I have been saying for some time now that I wanted to train an image generation model on a ton of POV Poi images to make one that I can use for Magic Poi image generation.
“I want an celtic knot image – blue with black background” should ideally generate something usable on the poi. Up until recently tools like Dalle, Stable Diffusion and Midjourney simply weren’t up to the task. The type of image that works on my poi (dark background, primary colours, pixel perfect, small size) just weren’t an option – most pics end up blurry and just look worse than making it yourself in Photoshop*. Don’t even get me started on how annoying the ChatGPT image generator is! “Image needs to have no white, only primary colours” (white image generated) “Zero White PIXELS!!!!” (Still blinds me with glaring white background)
I recently went looking again and actually found some! There is a service aptly named “thereisanaiforthat.com” with a ton of free services listed.
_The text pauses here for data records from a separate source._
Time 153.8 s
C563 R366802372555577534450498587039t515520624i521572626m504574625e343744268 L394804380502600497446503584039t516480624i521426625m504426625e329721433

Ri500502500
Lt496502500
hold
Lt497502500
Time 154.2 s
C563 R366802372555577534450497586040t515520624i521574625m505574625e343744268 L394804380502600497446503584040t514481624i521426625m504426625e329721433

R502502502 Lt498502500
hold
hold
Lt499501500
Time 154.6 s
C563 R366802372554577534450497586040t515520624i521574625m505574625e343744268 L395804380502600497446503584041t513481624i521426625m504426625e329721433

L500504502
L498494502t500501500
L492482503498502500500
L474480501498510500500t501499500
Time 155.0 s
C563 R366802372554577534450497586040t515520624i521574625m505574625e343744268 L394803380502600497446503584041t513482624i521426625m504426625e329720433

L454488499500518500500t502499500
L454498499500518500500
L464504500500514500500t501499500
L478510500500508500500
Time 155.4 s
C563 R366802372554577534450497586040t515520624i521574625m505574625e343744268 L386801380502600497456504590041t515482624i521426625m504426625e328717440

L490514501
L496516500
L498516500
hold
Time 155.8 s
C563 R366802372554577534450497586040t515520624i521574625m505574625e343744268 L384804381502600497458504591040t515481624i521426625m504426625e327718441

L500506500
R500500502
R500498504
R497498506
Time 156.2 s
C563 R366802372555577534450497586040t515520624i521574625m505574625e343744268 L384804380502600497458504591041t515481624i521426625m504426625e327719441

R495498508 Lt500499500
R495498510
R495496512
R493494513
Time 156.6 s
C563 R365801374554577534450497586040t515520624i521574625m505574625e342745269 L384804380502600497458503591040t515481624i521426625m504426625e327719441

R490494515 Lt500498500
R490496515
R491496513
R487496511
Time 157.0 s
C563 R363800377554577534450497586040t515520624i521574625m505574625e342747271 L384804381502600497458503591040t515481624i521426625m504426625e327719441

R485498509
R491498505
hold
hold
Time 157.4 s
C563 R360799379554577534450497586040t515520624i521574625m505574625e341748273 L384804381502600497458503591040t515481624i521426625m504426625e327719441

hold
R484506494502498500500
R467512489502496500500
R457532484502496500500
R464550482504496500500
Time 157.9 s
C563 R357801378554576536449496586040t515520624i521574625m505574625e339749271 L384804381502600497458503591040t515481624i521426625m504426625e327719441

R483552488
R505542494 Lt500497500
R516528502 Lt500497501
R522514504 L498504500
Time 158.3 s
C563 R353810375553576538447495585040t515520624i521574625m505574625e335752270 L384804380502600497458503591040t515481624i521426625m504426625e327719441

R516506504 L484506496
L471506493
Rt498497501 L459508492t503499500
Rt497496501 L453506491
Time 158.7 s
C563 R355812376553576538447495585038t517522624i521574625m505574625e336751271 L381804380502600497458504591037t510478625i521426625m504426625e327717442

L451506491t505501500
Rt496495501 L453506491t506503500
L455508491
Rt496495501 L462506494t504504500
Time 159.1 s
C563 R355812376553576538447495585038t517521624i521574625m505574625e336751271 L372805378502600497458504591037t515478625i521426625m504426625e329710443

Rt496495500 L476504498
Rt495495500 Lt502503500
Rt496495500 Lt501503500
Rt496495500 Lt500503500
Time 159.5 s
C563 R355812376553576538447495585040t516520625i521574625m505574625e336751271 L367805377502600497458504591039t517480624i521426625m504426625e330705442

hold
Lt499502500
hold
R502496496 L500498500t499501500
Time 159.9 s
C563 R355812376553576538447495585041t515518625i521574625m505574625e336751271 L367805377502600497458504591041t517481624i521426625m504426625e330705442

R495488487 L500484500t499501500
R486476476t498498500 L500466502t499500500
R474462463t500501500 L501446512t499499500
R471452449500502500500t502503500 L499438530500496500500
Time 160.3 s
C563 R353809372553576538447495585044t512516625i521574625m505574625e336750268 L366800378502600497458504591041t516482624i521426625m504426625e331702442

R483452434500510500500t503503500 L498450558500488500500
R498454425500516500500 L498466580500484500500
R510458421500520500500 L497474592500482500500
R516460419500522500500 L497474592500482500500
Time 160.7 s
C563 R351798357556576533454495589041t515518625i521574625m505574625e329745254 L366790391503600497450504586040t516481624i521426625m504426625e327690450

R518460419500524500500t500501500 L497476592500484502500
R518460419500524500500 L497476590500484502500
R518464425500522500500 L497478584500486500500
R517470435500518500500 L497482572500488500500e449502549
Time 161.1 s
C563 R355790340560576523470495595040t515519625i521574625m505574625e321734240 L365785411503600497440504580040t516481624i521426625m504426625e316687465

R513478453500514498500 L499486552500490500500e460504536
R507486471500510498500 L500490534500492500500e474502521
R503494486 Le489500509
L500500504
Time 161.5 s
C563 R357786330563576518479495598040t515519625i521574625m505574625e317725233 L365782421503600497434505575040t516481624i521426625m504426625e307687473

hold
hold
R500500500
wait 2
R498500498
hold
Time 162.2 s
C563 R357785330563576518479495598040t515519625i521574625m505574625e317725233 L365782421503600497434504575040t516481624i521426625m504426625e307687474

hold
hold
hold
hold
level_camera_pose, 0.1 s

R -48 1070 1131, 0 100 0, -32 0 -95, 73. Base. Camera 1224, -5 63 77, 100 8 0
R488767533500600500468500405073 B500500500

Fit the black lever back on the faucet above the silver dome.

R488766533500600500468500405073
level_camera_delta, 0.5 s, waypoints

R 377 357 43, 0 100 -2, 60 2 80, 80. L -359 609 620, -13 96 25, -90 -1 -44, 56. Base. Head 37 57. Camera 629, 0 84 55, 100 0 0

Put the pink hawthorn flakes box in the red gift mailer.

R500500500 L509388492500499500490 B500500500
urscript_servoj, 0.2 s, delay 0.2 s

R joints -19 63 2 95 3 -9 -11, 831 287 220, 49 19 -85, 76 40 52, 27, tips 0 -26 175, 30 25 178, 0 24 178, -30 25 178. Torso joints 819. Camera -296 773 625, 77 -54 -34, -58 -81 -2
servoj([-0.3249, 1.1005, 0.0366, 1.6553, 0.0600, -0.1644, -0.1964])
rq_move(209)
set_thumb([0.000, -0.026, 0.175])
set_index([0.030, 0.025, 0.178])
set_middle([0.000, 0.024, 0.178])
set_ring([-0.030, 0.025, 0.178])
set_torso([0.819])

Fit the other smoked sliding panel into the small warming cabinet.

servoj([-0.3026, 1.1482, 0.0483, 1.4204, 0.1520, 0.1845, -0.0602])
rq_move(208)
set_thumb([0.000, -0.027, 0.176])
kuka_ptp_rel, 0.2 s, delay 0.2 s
I have linked the best ones below.
I am not sure, you may need to sign in for these to actually work but all of the ones I linked are free!
I still have that trained image generator for poi pics on my list of things to do, but it seems I may have a better starting point to work from soon, if these projects are anything to go by. The field is advancing rapidly!
*I actually use Krita, open source image editing software with Pixel brush. It’s really good.
I use the open source and very capable Aider for AI code generation. Anyone who has tried AI code generation has heard of “context” – the information you send over to the LLM so that it can know what the code looks like that you want to modify.
Anyone using these tools eventually comes up against the dreaded token limit at some point – some sooner rather than later! The LLM can only keep so much context in memory at one time. This is annoying if you are trying to update a legacy codebase with multiple files and countless lines of code – who wants to try to pare this down to only the relevant parts, copy and paste into the window?
In Aider adding files to context is as simple as /add file.txt To remove files just do /drop file.txt If file.txt is 100 000 lines long you have to copy and paste the parts you want (up to 60 000 tokens), check how many you have left by running /tokens But that is takes too long! It defeats the purpose of getting AI to do the reading and modifying for you (remember to review the diffs after!)
Meet LLMAP
llmap is “context extraction at scale”. The tool can search and sumarise vast amounts of code and ouput only the relevant parts which you can then add to your AI coding tool context – leaving out all irrelevant parts (usually most of it!) Example from my own use case: I had an issue with a looping api request on ESP32 in my Magic Poi project – I had been concentrating on the battery monitor feature and the new feature broke some other functionality. So I did a diff with the last known working branch: git diff origin/Battery_Monitor_Main_Merge > context_git_diff.txt
This diff is from way back though so it was too large for the context window (if you include all of the code I wanted to update) so I had to run it through llmap with a query: echo context_git_diff.txt | llmap "list the changes made that affect the control flow of the application." > llmap_diff_context.txt
Now my new file llmap_diff_context.txt with only the relevant information could be added to the context – using /read-only since it’s not included in git nor do I want to edit it. I used /architect mode* to see what changes happened to cause the loop. Turns out it was a simple misplaced line of code and everything worked again! *for me architect mode is configured to use DeepSeek R1 for thinking and V3 for editing – cheap and effective
LLMAP is easy to use – just install via pip. By the way, if you don’t have a DeepSeek api key, the update I recently submitted to add OpenRouter support has been merged but not yet published. You will have to download and install llmap manually to use OpenRouter – but it works.
Full credit to Johnathan Ellis for creating and sharing this great tool. You gotta love Open Source!